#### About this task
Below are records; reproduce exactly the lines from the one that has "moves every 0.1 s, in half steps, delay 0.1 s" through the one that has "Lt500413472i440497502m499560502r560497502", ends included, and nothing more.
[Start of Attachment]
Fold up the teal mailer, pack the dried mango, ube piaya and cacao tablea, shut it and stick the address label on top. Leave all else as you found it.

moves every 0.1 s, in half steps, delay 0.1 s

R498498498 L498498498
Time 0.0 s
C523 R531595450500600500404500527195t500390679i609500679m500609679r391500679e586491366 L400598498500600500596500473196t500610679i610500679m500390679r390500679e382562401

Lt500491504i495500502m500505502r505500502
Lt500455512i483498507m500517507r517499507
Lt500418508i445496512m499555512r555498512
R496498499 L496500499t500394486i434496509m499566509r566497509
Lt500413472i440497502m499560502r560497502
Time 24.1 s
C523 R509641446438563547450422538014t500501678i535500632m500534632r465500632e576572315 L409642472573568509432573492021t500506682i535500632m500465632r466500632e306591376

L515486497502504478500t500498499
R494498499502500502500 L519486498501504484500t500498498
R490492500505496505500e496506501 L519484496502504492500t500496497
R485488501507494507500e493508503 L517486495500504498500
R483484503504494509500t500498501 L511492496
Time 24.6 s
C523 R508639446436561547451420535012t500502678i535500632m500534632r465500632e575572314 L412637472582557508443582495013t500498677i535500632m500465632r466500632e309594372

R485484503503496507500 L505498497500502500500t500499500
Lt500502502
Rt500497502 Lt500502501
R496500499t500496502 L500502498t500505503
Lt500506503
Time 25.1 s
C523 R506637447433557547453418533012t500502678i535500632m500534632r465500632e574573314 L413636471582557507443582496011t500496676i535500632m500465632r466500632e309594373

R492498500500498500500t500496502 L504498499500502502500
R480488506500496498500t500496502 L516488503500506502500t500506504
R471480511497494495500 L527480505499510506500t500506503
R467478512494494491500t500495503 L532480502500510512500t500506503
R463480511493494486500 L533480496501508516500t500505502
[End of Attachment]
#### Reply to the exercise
moves every 0.1 s, in half steps, delay 0.1 s

R498498498 L498498498
Time 0.0 s
C523 R531595450500600500404500527195t500390679i609500679m500609679r391500679e586491366 L400598498500600500596500473196t500610679i610500679m500390679r390500679e382562401

Lt500491504i495500502m500505502r505500502
Lt500455512i483498507m500517507r517499507
Lt500418508i445496512m499555512r555498512
R496498499 L496500499t500394486i434496509m499566509r566497509
Lt500413472i440497502m499560502r560497502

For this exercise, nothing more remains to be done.